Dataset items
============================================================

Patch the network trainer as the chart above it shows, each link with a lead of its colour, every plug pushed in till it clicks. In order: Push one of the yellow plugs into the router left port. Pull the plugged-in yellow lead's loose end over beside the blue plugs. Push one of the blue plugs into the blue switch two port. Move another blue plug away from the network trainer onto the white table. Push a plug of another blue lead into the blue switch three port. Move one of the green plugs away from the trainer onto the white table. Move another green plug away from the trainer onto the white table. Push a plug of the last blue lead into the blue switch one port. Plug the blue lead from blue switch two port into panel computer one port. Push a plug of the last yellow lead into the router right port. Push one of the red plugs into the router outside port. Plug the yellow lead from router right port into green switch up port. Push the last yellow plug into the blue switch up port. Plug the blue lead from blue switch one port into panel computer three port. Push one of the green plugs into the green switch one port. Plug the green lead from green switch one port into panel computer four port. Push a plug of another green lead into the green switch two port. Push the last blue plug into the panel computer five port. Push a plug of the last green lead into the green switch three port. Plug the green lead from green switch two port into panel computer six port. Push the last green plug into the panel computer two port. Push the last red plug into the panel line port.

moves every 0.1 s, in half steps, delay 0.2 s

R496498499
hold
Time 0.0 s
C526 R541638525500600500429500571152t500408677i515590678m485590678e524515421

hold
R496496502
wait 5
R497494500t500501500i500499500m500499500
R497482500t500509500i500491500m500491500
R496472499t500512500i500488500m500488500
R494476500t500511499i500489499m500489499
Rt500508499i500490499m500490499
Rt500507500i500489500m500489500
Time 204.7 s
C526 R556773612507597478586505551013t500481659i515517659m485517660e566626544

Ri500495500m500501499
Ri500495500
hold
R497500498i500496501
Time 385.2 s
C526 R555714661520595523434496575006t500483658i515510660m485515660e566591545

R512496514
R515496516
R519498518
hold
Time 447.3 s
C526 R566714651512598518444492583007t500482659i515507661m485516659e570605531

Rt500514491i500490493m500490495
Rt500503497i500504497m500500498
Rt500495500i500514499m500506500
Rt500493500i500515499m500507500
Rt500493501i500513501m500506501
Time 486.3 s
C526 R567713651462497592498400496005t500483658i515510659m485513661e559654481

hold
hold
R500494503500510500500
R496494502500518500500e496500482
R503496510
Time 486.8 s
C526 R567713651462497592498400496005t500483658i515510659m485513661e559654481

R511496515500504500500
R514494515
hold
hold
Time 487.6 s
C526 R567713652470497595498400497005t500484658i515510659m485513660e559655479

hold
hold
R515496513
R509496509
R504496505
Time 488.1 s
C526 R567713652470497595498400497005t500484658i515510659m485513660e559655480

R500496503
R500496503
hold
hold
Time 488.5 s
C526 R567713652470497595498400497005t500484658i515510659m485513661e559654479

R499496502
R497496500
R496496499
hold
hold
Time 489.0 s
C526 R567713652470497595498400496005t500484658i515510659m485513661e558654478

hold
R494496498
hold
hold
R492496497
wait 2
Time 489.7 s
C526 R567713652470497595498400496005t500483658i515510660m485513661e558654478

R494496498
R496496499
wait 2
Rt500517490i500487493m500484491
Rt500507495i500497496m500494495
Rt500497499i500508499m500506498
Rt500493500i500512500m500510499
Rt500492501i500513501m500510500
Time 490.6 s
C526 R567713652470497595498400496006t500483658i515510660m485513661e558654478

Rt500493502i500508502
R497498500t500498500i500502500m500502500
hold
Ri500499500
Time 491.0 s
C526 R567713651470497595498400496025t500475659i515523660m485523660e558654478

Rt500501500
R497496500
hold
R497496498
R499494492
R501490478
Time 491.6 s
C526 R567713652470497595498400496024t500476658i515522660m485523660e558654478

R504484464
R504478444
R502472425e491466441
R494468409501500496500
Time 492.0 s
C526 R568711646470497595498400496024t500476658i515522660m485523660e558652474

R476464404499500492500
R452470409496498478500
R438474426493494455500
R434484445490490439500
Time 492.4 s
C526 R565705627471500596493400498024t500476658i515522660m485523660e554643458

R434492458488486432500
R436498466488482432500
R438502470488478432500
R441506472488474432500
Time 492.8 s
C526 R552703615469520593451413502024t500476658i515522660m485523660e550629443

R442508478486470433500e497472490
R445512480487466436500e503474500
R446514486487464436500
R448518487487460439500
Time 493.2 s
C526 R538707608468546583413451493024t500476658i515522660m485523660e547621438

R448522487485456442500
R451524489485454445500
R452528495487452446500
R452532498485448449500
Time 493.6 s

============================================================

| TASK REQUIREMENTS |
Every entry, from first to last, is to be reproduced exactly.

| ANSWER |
Patch the network trainer as the chart above it shows, each link with a lead of its colour, every plug pushed in till it clicks. In order: Push one of the yellow plugs into the router left port. Pull the plugged-in yellow lead's loose end over beside the blue plugs. Push one of the blue plugs into the blue switch two port. Move another blue plug away from the network trainer onto the white table. Push a plug of another blue lead into the blue switch three port. Move one of the green plugs away from the trainer onto the white table. Move another green plug away from the trainer onto the white table. Push a plug of the last blue lead into the blue switch one port. Plug the blue lead from blue switch two port into panel computer one port. Push a plug of the last yellow lead into the router right port. Push one of the red plugs into the router outside port. Plug the yellow lead from router right port into green switch up port. Push the last yellow plug into the blue switch up port. Plug the blue lead from blue switch one port into panel computer three port. Push one of the green plugs into the green switch one port. Plug the green lead from green switch one port into panel computer four port. Push a plug of another green lead into the green switch two port. Push the last blue plug into the panel computer five port. Push a plug of the last green lead into the green switch three port. Plug the green lead from green switch two port into panel computer six port. Push the last green plug into the panel computer two port. Push the last red plug into the panel line port.

moves every 0.1 s, in half steps, delay 0.2 s

R496498499
hold
Time 0.0 s
C526 R541638525500600500429500571152t500408677i515590678m485590678e524515421

hold
R496496502
wait 5
R497494500t500501500i500499500m500499500
R497482500t500509500i500491500m500491500
R496472499t500512500i500488500m500488500
R494476500t500511499i500489499m500489499
Rt500508499i500490499m500490499
Rt500507500i500489500m500489500
Time 204.7 s
C526 R556773612507597478586505551013t500481659i515517659m485517660e566626544

Ri500495500m500501499
Ri500495500
hold
R497500498i500496501
Time 385.2 s
C526 R555714661520595523434496575006t500483658i515510660m485515660e566591545

R512496514
R515496516
R519498518
hold
Time 447.3 s
C526 R566714651512598518444492583007t500482659i515507661m485516659e570605531

Rt500514491i500490493m500490495
Rt500503497i500504497m500500498
Rt500495500i500514499m500506500
Rt500493500i500515499m500507500
Rt500493501i500513501m500506501
Time 486.3 s
C526 R567713651462497592498400496005t500483658i515510659m485513661e559654481

hold
hold
R500494503500510500500
R496494502500518500500e496500482
R503496510
Time 486.8 s
C526 R567713651462497592498400496005t500483658i515510659m485513661e559654481

R511496515500504500500
R514494515
hold
hold
Time 487.6 s
C526 R567713652470497595498400497005t500484658i515510659m485513660e559655479

hold
hold
R515496513
R509496509
R504496505
Time 488.1 s
C526 R567713652470497595498400497005t500484658i515510659m485513660e559655480

R500496503
R500496503
hold
hold
Time 488.5 s
C526 R567713652470497595498400497005t500484658i515510659m485513661e559654479

R499496502
R497496500
R496496499
hold
hold
Time 489.0 s
C526 R567713652470497595498400496005t500484658i515510659m485513661e558654478

hold
R494496498
hold
hold
R492496497
wait 2
Time 489.7 s
C526 R567713652470497595498400496005t500483658i515510660m485513661e558654478

R494496498
R496496499
wait 2
Rt500517490i500487493m500484491
Rt500507495i500497496m500494495
Rt500497499i500508499m500506498
Rt500493500i500512500m500510499
Rt500492501i500513501m500510500
Time 490.6 s
C526 R567713652470497595498400496006t500483658i515510660m485513661e558654478

Rt500493502i500508502
R497498500t500498500i500502500m500502500
hold
Ri500499500
Time 491.0 s
C526 R567713651470497595498400496025t500475659i515523660m485523660e558654478

Rt500501500
R497496500
hold
R497496498
R499494492
R501490478
Time 491.6 s
C526 R567713652470497595498400496024t500476658i515522660m485523660e558654478

R504484464
R504478444
R502472425e491466441
R494468409501500496500
Time 492.0 s
C526 R568711646470497595498400496024t500476658i515522660m485523660e558652474

R476464404499500492500
R452470409496498478500
R438474426493494455500
R434484445490490439500
Time 492.4 s
C526 R565705627471500596493400498024t500476658i515522660m485523660e554643458

R434492458488486432500
R436498466488482432500
R438502470488478432500
R441506472488474432500
Time 492.8 s
C526 R552703615469520593451413502024t500476658i515522660m485523660e550629443

R442508478486470433500e497472490
R445512480487466436500e503474500
R446514486487464436500
R448518487487460439500
Time 493.2 s
C526 R538707608468546583413451493024t500476658i515522660m485523660e547621438

R448522487485456442500
R451524489485454445500
R452528495487452446500
R452532498485448449500
Time 493.6 s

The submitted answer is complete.